I have dealt at considerable length with this question of diet, simply because it has such an important bearing on the subject of breakdowns. There is no single path that leads to breakdowns, the way thither is rather a tangled maze of paths, along which people stumble blindly until they suddenly find themselves at an _impasse_. Yet the point at which they first left the high road of health consists in most cases of a mistake or series of mistakes in regard to their food and the manner in which they take it.

[Sidenote: The old style.]

The digestive troubles of the present day are very different from those of a century ago. “The fine old English gentleman, one of the olden style,” consumed an enormous breakfast and a still more enormous dinner, washing down vast quantities of food with great draughts of beer or wine. Every now and then he was laid up with a stomach-ache or an attack of gout, and for a day or two made the welkin ring with his upbraidings; then he turned up again, as fresh as any young buck, and went on his way rejoicing until the next attack laid him by the heels.

We marvel that he survived to tell the tale. “I should be dead in a week if I did such things,” one of my readers probably remarks. Yes, but the hale old chap led a different sort of life from that which we lead to-day. He spent most of his time in the saddle or in walking about the country-side. Moreover, the food he ate was of such a solid nature that he was bound to chew it well before he could swallow it. And the bilious or gouty attacks from which he suffered afforded a welcome respite to the whole system, giving it the chance to throw off a large amount of deleterious matter.

[Sidenote: The present style.]

There is no comparison between such a process as this and the continued remorseless poisoning from which many people suffer in these days as a result of dietetic mistakes. And this poison finds an easy victim in the constitutions of to-day. These hearty blades of olden times did not impose much strain on their nervous systems. They lived nearer to Nature instead of cooping themselves up in offices and businesses, straining body and mind in the struggle to make a livelihood or a fortune. All the more reason why we should take infinitely more care in regard to our diet nowadays than our ancestors did.

At a dinner party some years ago one of the guests was a sallow, dyspeptic-looking individual, of a melancholy cast of countenance, and with nerves written in large characters all over him. In fact, the state of his nerves constituted the chief part of his conversation, to the utter boredom of the lady he had taken in to dinner.

It appeared that he was always tired and depressed, and could not make out why it was. He had taken tonics and gone for holidays to various health resorts, but had gained not the slightest benefit.

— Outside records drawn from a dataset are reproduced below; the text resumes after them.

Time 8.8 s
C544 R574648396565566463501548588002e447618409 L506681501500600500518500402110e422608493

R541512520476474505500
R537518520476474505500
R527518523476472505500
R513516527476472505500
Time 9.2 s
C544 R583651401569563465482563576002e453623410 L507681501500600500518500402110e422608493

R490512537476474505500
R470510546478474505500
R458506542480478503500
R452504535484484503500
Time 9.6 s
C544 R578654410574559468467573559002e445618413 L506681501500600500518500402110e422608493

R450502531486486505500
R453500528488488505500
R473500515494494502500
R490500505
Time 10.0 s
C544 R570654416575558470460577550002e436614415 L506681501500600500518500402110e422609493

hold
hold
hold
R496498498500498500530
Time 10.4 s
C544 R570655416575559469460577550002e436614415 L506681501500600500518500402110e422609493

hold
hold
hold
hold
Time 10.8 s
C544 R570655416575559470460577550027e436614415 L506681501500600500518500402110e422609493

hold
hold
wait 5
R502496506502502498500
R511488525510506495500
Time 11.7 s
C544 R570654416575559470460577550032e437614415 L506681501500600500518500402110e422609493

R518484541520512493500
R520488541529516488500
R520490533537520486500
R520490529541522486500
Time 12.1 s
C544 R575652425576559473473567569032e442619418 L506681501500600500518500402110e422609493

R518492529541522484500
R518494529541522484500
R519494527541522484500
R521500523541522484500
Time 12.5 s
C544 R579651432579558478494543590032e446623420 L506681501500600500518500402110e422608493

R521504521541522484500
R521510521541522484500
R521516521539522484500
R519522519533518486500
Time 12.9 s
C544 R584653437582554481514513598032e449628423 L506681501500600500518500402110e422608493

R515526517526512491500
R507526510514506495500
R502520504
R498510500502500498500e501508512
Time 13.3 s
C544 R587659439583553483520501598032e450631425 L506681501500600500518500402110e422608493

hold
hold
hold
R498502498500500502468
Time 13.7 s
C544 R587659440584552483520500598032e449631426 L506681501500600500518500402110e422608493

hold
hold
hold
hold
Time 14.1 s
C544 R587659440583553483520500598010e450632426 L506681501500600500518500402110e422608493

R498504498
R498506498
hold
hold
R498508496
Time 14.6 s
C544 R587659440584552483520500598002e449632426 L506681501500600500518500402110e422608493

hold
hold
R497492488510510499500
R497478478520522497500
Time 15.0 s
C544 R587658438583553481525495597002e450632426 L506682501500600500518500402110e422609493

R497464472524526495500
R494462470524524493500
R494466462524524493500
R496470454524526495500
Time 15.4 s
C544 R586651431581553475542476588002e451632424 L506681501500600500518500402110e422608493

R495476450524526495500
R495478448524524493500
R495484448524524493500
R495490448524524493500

He might have obtained some glimmering of the truth if he had placed a mirror in front of him as he dined, or even if he had only stopped to think. For he ate rapidly, almost ravenously, of every course that was set before him, bolting it down with scarcely any attempt at mastication, which the present style of preparing food renders only too easy. “He was bound to make a good dinner,” he said, as his business was of such an arduous and worrying nature that he rarely had time to get any lunch. At the conclusion of the meal he apologised for taking out of his pocket a box of digestive tablets. He was forced to have them, he explained, as he was a martyr to dyspepsia.

Yet ten years before this man had been a strong, healthy athlete. Now he had become a wreck, and his life was a burden to him. Not only was he incapable of doing his work properly or of enjoying his pleasures, but he lived in a constant dread of a nervous breakdown. And the probability is that unless he has reformed his ways of eating that catastrophe has happened to him ere this.